On January 4, 2021, CDP filed an amicus curiae brief on behalf of a host of law professors concerned about curtailments on the right to protest. The case concerned Rev. George Taylor, a member of Veterans for Peace, who on September 29, 2016, blocked railroad tracks to prevent trains carrying coal and oil to traverse Spokane, Washington. CDP urged the court to allow the climate necessity defense to be heard in this case, citing it and civil disobedience’s importance generally as functional safety valves for a system already under strain due to climate inaction by the political system. On July 15, 2021, the Washington Supreme Court did allow it, in a 7-0 vote, marking the first time the highest court in a state has recognized the climate necessity defense.
“Judges and members of the legal establishment are finally recognizing the severity of the crisis, and understanding how law can be applied to climate change and civil disobedience,” said Hamilton. “It’s not primarily better lawyers or arguments, but more understanding that normal avenues of political change aren’t working.”
Even with the steady drum roll of victories, Marquardt has concerns about the limits of the legal system which doesn’t typically like to wade into the terrain of issues that are usually decided by the political system. He’s concerned about the widening gap between states that are expanding protections for protesters, like Washington, and the many states aggressively restricting them. Marquardt says he’s worried about the continued efficacy of the jury system. His personal nadir was listening to the jury pool being interviewed at a voir dire (jury selection) hearing in North Dakota for a valve turner trial. Potential juror after juror said they would not be able to apply the law in an unbiased way. Juries are bastions of democracy, and one of the few last remaining vital democratic forums, he says. In working with expert political scientists drawing on empirical data, he’s learned that voting, attending civic meetings and speaking with your political representatives are all less and less effective “unless you’re a wealthy person or one with a business interest and can just hire lobbyists to make your voice heard.” Some of the rhetoric the prosecutors articulated at the valve turner trial was disturbing, he says.
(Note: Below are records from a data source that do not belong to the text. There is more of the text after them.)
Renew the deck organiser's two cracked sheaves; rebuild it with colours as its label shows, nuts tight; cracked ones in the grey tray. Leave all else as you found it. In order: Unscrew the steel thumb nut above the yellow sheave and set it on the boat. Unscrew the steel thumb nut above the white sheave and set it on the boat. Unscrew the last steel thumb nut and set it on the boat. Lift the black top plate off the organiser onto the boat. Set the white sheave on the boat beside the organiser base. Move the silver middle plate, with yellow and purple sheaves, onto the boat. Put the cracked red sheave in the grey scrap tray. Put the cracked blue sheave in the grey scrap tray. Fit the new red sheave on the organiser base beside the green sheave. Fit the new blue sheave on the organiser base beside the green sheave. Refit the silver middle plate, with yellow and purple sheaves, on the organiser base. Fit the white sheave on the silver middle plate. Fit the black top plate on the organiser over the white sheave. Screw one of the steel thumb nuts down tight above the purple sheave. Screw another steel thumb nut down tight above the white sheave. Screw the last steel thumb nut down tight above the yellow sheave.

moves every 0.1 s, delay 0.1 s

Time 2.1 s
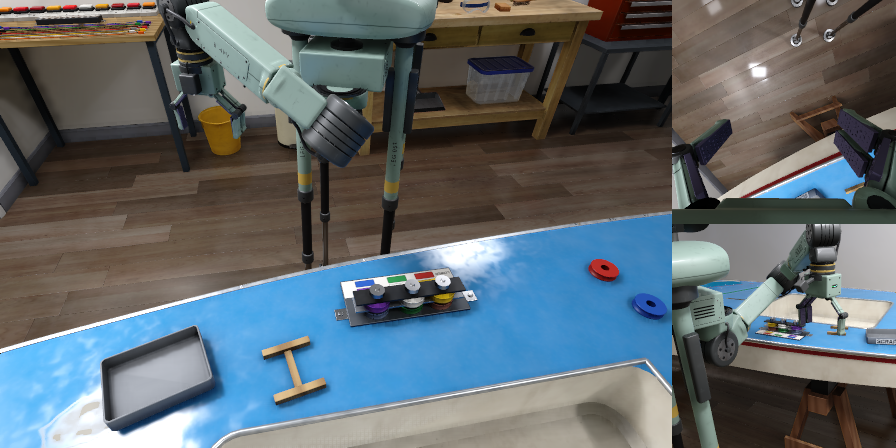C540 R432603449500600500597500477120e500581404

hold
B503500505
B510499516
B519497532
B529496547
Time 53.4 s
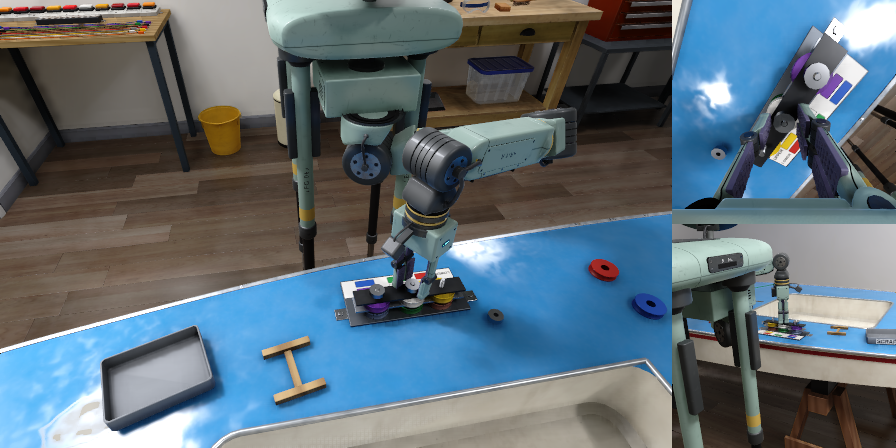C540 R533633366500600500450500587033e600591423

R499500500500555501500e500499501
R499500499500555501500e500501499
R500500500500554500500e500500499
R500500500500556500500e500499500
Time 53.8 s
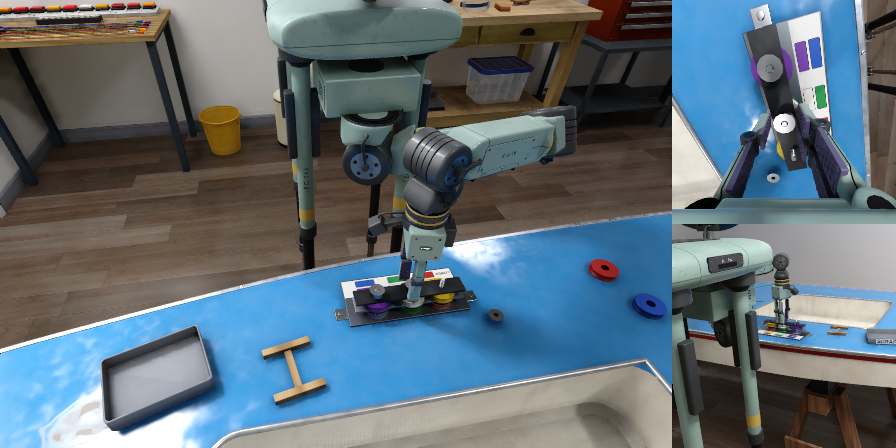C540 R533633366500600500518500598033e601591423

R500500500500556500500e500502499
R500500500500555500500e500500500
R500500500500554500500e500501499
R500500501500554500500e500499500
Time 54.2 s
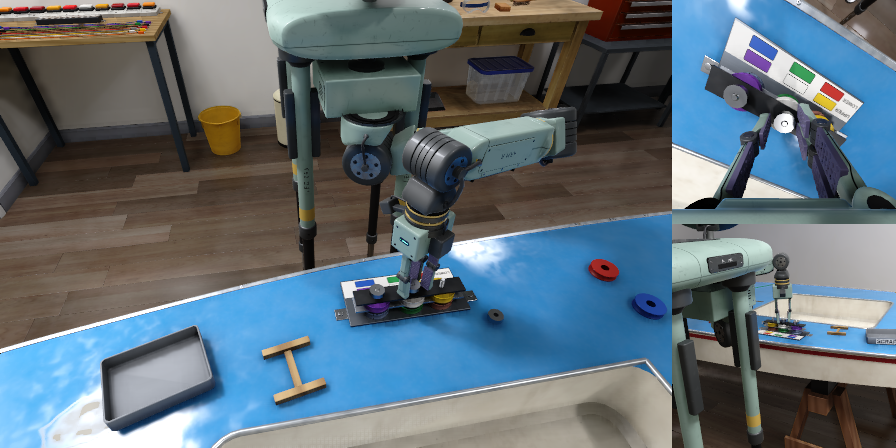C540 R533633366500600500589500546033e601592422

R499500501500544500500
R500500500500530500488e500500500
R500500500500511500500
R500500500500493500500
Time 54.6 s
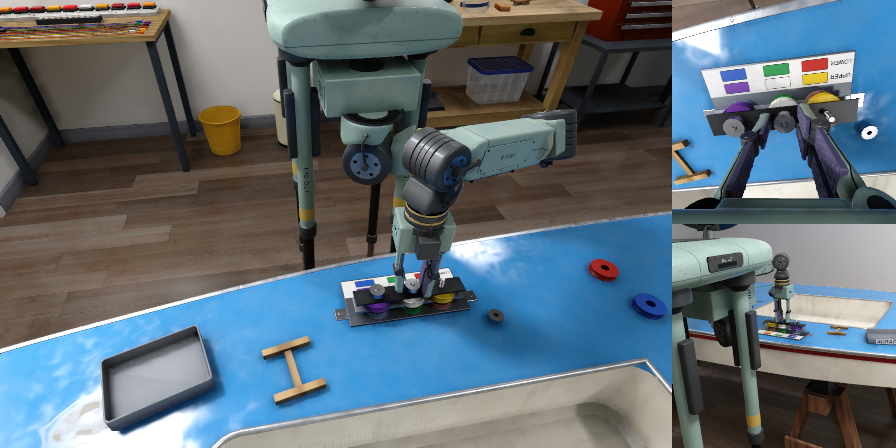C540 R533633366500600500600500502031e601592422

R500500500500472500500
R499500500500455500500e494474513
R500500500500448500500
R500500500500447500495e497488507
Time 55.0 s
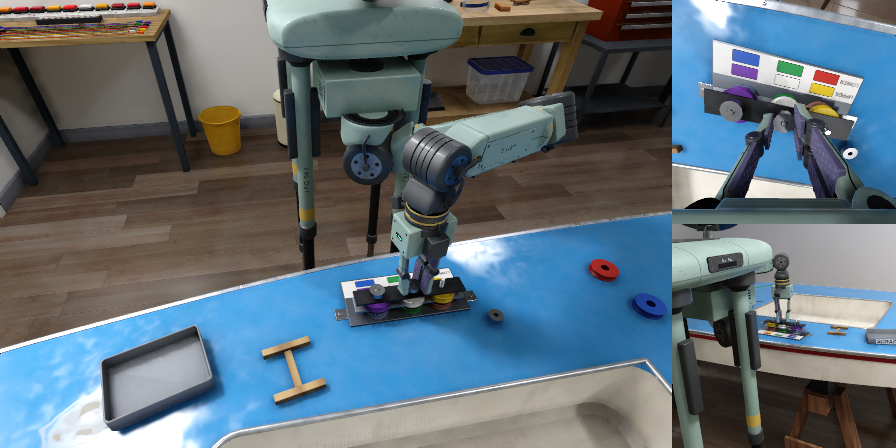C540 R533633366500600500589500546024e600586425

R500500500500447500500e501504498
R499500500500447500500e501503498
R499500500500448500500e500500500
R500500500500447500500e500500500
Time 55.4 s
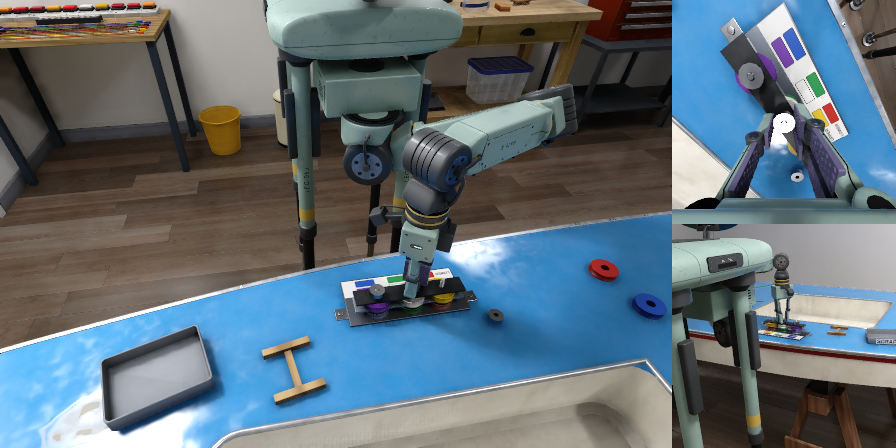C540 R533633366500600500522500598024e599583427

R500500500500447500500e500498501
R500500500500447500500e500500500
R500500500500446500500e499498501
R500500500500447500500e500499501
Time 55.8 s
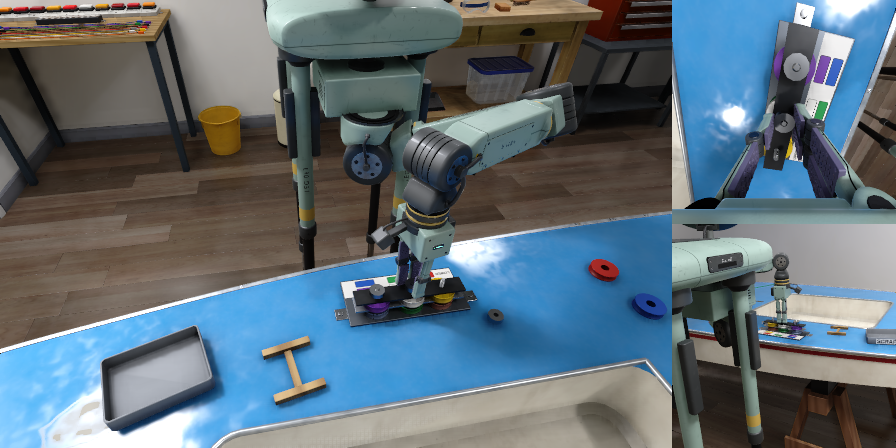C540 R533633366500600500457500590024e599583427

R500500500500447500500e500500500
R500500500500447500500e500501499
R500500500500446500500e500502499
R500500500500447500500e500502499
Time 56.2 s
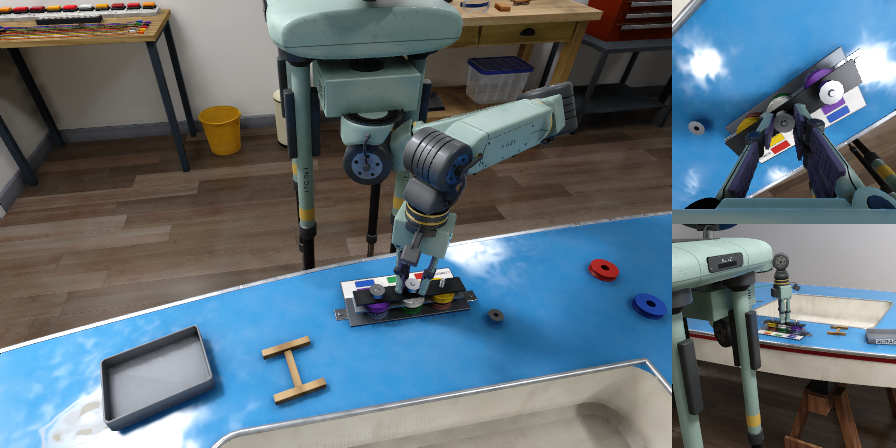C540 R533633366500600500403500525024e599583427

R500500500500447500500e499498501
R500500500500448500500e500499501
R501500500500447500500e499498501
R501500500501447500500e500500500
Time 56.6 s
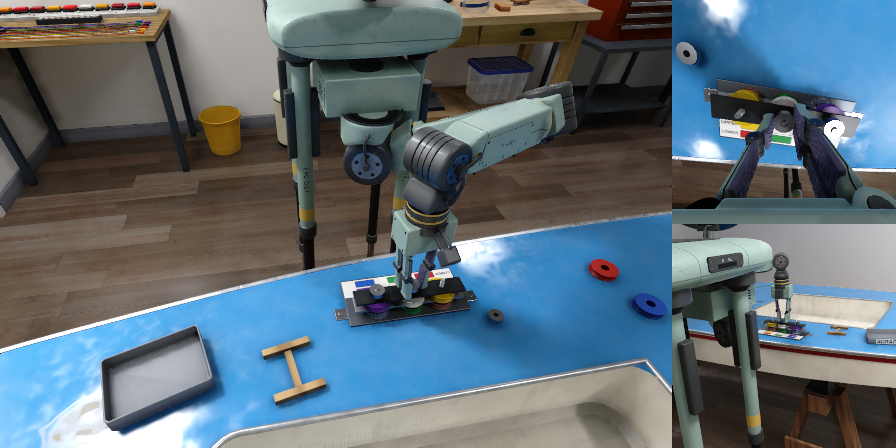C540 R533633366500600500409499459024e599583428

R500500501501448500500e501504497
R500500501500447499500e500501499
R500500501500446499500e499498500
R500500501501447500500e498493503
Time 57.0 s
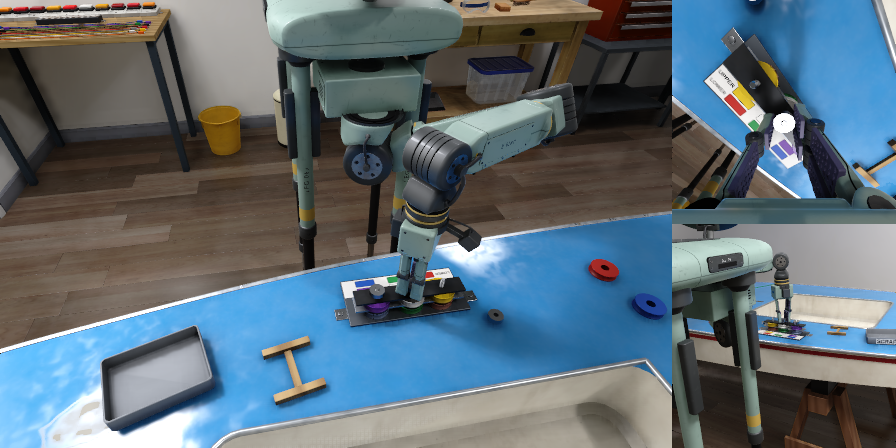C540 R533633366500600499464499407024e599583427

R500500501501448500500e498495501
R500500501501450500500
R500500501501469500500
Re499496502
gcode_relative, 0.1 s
“They’d use words like jihadists,” Marquardt says, “so there was this racial element as well, and a deliberate strategy to equate protesters to terrorists. How cynical is it for people to use the 9/11 attacks to advance their agendas?”
Just over the border, Canada has already adopted an anti-terrorism frame for their prosecutions of pipeline activists, passing applicable provisions in 2015 to The Protection of Canada From Terrorists Act. The decision in Reznicek’s appeal, when it comes, is eagerly anticipated as a crucial test as to whether Water and Land Protectors in the U.S. will be successfully branded as eco-terrorists, and punished as such. But it is also something else, Quigley says.
“Jessica Reznicek’s case is one of the highest profile examples of a courageous person putting herself at risk in order to try to literally save human life on earth. Not many people risk their freedom for climate justice.”
Note: A previous version of this article incorrectly stated that Boston College announced plans to divest from fossil fuels. It has been corrected to Boston University.